Having made these arrangements, he set out for Paris, where he arrived on the 15th of February, 1815, eight years, day for day, after the disappearance of the unfortunate François Picaud. He was then thirty-four years old. Joseph Lucher fell sick the day after he reached Paris, and, as he had no valet or attendants, he ordered himself to be taken to a hospital. He remained sick all the time the Emperor was in Elba, and during the Hundred Days; but when the second restoration seemed to have firmly established the throne of Louis XVIII., he quitted the hospital and went to the quarter Sainte-Opportune. There he learned the following facts:

In 1807, in the month of February, there had been considerable talk about the disappearance of a young shoemaker, a decent fellow, who was going to make a wonderful marriage. A practical joke played by three of his friends destroyed his good fortune, and the poor devil ran away or was carried off. No one knew what had become of him. His intended bride mourned him for two years, then, weary of her tears, married the café-keeper Loupian, who by this marriage increased his resources, and now had on the Boulevard the most splendid and best patronized café in Paris.

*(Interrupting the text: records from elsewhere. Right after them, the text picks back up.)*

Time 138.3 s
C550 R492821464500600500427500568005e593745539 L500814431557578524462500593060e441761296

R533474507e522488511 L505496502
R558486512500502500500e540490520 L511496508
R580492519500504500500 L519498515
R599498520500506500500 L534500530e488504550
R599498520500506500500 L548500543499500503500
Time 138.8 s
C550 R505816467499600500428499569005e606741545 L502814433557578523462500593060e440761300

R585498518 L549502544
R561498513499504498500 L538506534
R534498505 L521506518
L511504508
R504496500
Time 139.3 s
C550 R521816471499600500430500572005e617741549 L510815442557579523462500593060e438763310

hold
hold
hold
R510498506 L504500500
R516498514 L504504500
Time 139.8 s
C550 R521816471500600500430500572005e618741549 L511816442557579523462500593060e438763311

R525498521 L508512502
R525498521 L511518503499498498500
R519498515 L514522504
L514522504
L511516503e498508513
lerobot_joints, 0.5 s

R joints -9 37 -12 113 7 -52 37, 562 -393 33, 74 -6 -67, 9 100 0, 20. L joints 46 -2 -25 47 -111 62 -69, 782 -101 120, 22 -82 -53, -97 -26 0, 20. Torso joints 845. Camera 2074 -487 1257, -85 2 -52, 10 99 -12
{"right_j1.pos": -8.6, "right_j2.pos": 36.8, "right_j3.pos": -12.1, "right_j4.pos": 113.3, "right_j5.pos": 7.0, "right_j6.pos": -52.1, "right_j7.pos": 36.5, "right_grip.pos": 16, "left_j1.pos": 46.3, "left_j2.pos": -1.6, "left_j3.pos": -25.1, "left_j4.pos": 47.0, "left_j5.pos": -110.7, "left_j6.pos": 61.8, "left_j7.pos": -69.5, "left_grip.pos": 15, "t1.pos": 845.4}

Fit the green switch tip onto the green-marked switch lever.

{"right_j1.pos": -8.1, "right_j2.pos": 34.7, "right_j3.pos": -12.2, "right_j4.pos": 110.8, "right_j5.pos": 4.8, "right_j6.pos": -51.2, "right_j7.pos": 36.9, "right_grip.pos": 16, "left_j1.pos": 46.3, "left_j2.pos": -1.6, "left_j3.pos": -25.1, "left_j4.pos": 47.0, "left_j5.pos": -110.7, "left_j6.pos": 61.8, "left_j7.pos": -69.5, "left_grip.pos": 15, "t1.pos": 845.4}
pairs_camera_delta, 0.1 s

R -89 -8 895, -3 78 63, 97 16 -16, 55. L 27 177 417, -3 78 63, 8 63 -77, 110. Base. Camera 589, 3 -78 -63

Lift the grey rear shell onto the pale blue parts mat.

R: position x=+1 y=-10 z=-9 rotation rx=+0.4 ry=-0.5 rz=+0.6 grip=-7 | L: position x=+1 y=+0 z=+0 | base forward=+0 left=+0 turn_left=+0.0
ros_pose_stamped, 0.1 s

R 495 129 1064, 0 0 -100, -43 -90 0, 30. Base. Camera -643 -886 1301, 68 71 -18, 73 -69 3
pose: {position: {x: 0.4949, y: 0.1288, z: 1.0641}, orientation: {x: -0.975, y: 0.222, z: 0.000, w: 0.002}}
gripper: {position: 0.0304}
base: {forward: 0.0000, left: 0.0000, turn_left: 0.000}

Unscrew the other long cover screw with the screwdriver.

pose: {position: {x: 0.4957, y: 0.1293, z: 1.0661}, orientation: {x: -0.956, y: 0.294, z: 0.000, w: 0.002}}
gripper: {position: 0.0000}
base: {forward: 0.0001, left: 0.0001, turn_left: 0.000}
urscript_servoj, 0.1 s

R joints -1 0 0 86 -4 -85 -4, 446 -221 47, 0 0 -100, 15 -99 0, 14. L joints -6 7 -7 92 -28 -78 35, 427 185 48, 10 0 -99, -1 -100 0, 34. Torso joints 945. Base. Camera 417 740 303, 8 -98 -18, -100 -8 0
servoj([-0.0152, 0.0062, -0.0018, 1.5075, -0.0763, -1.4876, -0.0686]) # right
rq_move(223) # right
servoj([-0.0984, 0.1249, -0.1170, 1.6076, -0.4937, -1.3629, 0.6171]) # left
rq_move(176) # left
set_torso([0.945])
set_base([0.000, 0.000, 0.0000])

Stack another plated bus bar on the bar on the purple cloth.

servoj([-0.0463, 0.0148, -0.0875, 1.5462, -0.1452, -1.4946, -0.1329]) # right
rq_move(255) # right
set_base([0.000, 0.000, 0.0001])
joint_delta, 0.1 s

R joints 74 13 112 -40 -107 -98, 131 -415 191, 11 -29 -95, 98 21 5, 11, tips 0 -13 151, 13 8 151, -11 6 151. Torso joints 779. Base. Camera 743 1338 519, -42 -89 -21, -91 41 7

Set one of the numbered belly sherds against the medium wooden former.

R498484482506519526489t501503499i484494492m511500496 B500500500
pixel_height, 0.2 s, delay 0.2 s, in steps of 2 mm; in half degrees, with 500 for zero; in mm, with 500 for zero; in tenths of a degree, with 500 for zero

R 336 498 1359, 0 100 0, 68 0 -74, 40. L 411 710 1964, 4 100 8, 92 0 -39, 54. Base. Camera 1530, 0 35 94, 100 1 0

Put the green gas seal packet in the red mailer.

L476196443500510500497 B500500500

Joseph Lucher appeared to listen to the story with indifference. But he asked for the names of those whose joke had caused, it was thought, the misfortune of Picaud. These names had been forgotten.

One of those whom the new-comer questioned replied, however, "There is a certain Antoine Allut who said, in my hearing, that he knew those persons."

"I knew an Allut in Italy; he came from Nîmes."

"This man also comes from Nîmes. The Allut I knew lent me a hundred crowns, and told me to hand them to his cousin Antoine, as far as I remember."

"You can remit the sum to Nîmes, for he has gone back there."

Next day a post-chaise, preceded by a courier who paid thrice the usual rates, flew rather than drove along the Lyons road. From Lyons the carriage followed the Rhône by the Marseilles road, which it left at the bridge of Saint-Esprit. There an Italian abbé alighted for the first time since the journey began.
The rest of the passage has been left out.